Additionally, it seems clear that the recommendation for a Boundaries
Commission to divide Anguilla into nine (9) approximately equal districts has
been dropped without any explanation. A
stand-alone statute enabling boundaries re-districting without constitutional
protection is problematic.
(i)
Section 99 (Anguillian Status) has been substantially
amended. There is no explanation offered
for any of the amendments.
(j)
Chapter 10 (Public Finance) is stated to be
still under review by the Committee of the Whole House. The whole point of Chapter 10 is (a) to take
the present rules for the management of the public finances set out in the Financial
Administration and Audit Act and other Acts, and (b) to enshrine the
proposed draft Anguilla Public Finance Order 2015 (the draft 2015 Order)
which, as a result of negotiations with the Anguilla government, was never
brought into effect as an Order in Council.
Anguillians want the draft 2015 Order given constitutional effect for
the proper management of our public finances.
(k)
The Chief Auditor has never been able to issue
an unqualified audit opinion on Anguilla’s public accounts. Typically, in his report on the 2013 accounts
he complains,
“Section 43 of the Act states that the
Minister of finance may, by advance warrant under his or her hand, authorize
the Accountant General to make advances from the Consolidated Fund . . . Advances made in 2013 were not authorized by
the Minister of Finance. I therefore
qualify my audit opinion as advances were not authorized in the manner required
by the Act.”[4]
His Certificate which prefaces the 2013 Audit
Report consists of four (4) pages of similar complaints about the ways in which
the Act and other financial regulations are flouted.
(l)
It was the view of the majority of those
participating in the public consultations that led up to the 2006 Report and
the 2017 Report that the statutory financial regulations were being ignored
with impunity by the relevant officials of the government of Anguilla, as
described by the Chief Auditor. There is
a need to give those regulations the status of constitutional provisions. Any attempt to weaken Chapter 10 should be
strenuously opposed by all concerned Anguillians.
The alterations complained of above constitute
serious threats to the efforts made in the 2017 Report to reduce Anguilla’s
democracy deficit.

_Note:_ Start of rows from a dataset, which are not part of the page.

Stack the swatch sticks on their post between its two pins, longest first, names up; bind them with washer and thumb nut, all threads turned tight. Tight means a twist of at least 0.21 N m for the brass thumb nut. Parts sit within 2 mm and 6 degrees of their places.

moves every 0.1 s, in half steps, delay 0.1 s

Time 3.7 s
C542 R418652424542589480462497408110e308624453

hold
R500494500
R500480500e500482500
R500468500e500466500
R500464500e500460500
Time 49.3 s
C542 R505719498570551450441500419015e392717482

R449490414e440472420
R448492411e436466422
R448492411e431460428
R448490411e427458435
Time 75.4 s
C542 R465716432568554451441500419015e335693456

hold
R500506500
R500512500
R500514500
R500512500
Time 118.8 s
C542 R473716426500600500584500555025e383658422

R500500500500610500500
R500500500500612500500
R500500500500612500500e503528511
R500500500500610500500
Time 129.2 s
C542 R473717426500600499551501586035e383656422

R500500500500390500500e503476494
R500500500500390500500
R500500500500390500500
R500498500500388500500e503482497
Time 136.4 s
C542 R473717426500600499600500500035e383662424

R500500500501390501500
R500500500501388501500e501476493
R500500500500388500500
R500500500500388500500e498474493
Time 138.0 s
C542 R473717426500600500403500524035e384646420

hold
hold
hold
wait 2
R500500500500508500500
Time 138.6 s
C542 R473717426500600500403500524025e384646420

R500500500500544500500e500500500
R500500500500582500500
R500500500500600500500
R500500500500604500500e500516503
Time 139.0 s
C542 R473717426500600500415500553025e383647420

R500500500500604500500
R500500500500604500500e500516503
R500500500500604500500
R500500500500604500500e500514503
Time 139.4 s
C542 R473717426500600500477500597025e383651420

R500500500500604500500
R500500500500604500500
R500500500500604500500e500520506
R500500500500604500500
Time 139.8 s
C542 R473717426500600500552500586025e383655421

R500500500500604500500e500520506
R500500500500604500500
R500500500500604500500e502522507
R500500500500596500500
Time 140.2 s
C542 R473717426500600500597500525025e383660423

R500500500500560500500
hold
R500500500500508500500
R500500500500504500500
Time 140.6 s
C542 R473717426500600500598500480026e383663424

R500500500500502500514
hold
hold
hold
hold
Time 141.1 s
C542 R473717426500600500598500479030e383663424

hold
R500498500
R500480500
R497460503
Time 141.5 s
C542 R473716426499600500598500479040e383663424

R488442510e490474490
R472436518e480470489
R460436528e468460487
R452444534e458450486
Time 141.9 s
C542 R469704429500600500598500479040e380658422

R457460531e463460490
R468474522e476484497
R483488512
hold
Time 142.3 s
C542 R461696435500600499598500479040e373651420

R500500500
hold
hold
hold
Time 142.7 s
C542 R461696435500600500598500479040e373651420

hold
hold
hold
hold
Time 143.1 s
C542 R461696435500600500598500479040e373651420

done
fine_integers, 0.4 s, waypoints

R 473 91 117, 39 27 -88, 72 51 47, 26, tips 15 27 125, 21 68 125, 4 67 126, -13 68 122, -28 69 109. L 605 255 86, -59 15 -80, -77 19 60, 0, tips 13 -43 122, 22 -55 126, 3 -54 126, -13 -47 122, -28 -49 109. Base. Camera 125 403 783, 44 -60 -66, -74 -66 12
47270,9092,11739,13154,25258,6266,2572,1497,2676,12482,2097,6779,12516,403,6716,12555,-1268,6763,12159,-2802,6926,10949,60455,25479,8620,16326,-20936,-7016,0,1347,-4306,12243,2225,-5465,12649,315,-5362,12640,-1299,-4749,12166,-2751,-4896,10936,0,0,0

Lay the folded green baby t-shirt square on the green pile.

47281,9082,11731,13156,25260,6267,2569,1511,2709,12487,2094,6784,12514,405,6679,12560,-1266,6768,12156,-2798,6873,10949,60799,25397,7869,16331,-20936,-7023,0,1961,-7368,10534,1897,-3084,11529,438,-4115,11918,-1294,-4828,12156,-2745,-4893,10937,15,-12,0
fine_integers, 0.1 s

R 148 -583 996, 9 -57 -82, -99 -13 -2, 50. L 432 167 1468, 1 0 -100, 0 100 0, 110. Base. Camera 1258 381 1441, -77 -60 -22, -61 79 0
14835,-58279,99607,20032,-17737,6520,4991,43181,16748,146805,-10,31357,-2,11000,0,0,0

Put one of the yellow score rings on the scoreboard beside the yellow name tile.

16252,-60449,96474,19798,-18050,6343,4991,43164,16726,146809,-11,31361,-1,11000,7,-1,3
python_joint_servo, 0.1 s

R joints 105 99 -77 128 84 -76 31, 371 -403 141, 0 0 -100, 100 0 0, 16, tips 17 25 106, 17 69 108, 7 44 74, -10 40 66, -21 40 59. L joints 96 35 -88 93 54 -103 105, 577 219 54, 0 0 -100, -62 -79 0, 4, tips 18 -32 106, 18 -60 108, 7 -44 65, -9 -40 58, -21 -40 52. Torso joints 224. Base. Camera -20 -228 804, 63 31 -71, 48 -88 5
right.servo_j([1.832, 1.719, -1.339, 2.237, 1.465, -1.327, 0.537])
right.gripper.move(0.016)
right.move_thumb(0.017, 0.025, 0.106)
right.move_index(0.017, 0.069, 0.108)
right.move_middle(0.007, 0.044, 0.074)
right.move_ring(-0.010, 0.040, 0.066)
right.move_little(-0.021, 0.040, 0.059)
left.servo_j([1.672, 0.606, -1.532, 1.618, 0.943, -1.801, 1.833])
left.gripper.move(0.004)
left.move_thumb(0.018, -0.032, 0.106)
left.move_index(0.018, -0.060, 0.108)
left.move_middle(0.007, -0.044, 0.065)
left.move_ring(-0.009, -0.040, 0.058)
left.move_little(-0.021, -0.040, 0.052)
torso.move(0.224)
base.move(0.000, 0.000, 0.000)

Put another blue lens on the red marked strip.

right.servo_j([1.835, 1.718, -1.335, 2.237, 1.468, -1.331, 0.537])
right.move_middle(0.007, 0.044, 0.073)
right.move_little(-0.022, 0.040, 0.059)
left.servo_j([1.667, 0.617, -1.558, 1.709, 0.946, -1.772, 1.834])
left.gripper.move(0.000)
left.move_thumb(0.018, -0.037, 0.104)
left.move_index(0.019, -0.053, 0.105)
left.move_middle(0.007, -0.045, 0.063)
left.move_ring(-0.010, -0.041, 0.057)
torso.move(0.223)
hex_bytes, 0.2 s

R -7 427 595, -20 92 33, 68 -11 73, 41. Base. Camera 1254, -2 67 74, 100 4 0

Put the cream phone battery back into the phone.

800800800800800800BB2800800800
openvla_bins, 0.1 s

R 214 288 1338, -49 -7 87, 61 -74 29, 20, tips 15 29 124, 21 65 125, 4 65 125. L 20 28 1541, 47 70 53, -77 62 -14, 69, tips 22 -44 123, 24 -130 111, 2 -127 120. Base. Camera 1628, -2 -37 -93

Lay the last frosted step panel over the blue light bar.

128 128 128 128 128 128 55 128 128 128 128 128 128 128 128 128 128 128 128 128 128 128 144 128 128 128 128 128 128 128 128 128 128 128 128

Unless we make our
disapproval of these anti-democratic changes felt both locally and
internationally in the short period for review given to us, there is nothing to
stop the government from trying to persuade the Foreign and Commonwealth Office
that we are in complete approval of the constitutional and electoral reform
proposals put forward by government.
If I were 16 years old, I would go on strike
from school and sit outside the Premier’s office every day with a placard
reading, “No to the Government’s new Constitution” until they agreed to restore
the people’s version.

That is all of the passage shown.